Pellared

**Name of the Vulnerable Software and Affected Versions** OpenTelemetry Go (affected versions not specified) **Description** A denial-of-service issue exists due to the removal of raw-length rejection during baggage header parsing. The `Parse` function processes arbitrarily large or invalid baggage headers and logs errors, allowing a remote client to trigger excessive CPU and memory consumption. Specifically, in `baggage/baggage.go`, the `parseMember` function performs full parsing and `PathUnescape` on members without a size guard. Additionally, in `propagation/baggage.go`, parsing errors from attacker-controlled headers are sent to the global error handler, which by default performs logging, potentially amplifying the impact of oversized inputs. **Recommendations** At the moment, there is no information about a newer version that contains a fix for this vulnerability.
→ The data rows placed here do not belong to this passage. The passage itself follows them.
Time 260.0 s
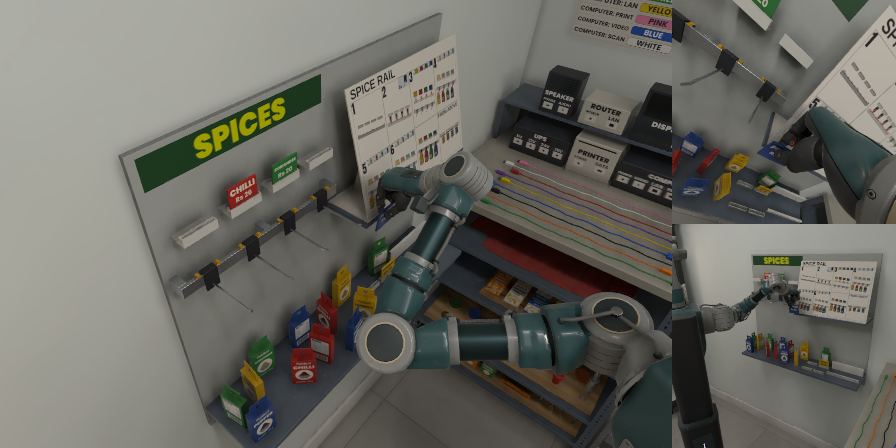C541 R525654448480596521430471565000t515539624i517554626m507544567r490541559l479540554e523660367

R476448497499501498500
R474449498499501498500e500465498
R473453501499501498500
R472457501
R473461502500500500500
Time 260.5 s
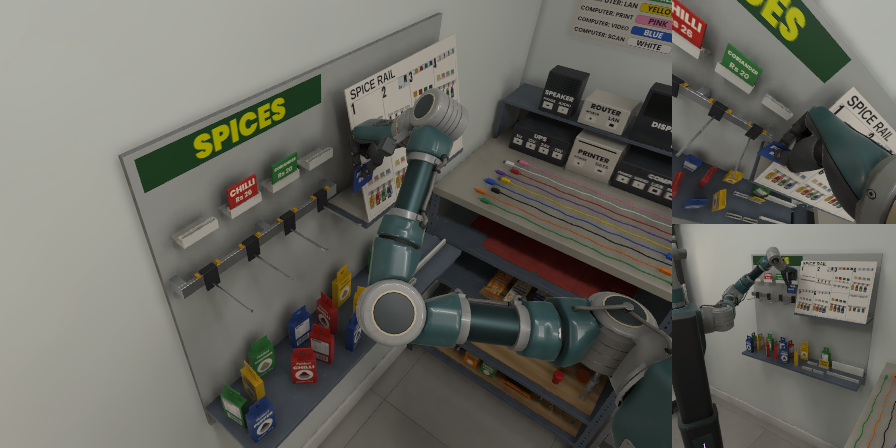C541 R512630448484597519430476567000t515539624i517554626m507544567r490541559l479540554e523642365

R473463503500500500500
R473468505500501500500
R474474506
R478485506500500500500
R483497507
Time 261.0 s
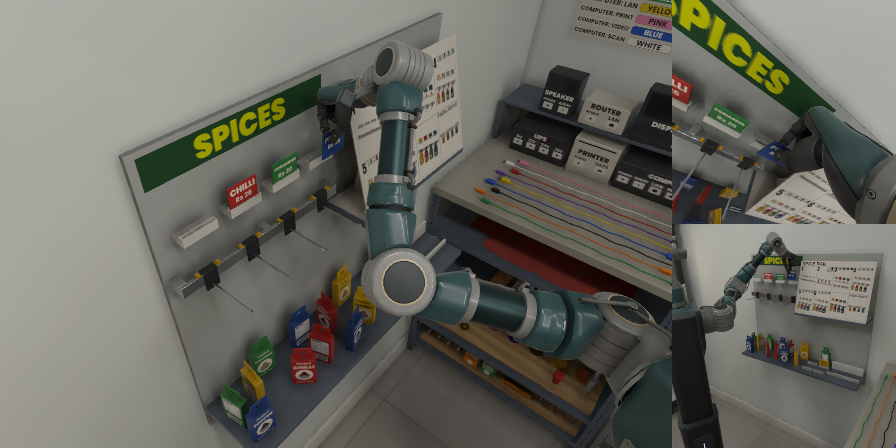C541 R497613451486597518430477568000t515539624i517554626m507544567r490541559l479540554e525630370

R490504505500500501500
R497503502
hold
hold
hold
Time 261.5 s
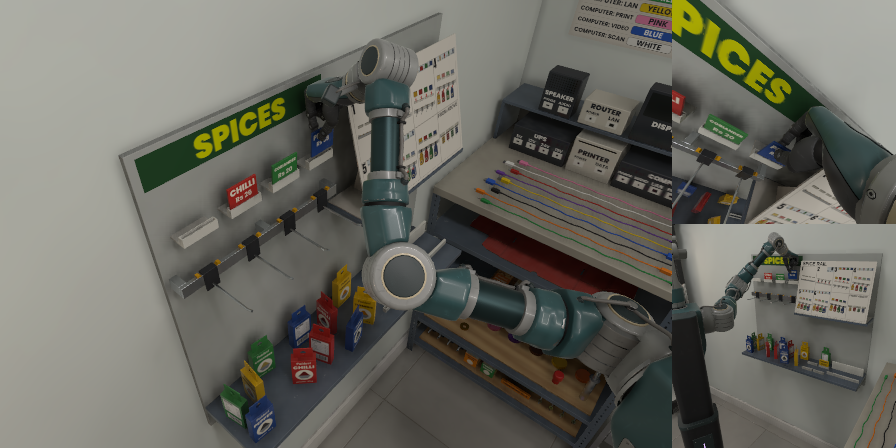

**Name of the Vulnerable Software and Affected Versions** OpenTelemetry-Go versions prior to 0.0.17 **Description** The `go.opentelemetry.io/otel/schema/v1.0` and `go.opentelemetry.io/otel/schema/v1.1` modules leak one file descriptor on each successful `ParseFile()` call. This occurs because `ParseFile()` opens the schema file and passes it to the `Parse()` function without closing it. In long-running processes, repeated parsing can exhaust the process file descriptor limit, leading to a denial of service. This issue is exploitable if a consuming application exposes repeated schema parsing to a path controlled by an attacker. **Recommendations** Update to version 0.0.17.

**Name of the Vulnerable Software and Affected Versions** OpenTelemetry-Go Contrib versions prior to 0.46.0 **Description** The issue is related to the grpc Unary Server Interceptor adding labels `net.peer.sock.addr` and `net.peer.sock.port` with unbound cardinality, leading to potential memory exhaustion when many malicious requests are sent. An attacker can easily flood the peer address and port for requests, causing a denial-of-service. **Recommendations** For versions prior to 0.46.0, as a temporary workaround, consider using a view that removes the attributes `net.peer.sock.addr` and `net.peer.sock.port`. Alternatively, disable grpc metrics instrumentation by passing `otelgrpc.WithMeterProvider` option with `noop.NewMeterProvider`. For a permanent solution, upgrade to version 0.46.0 or later, which contains a fix for this issue.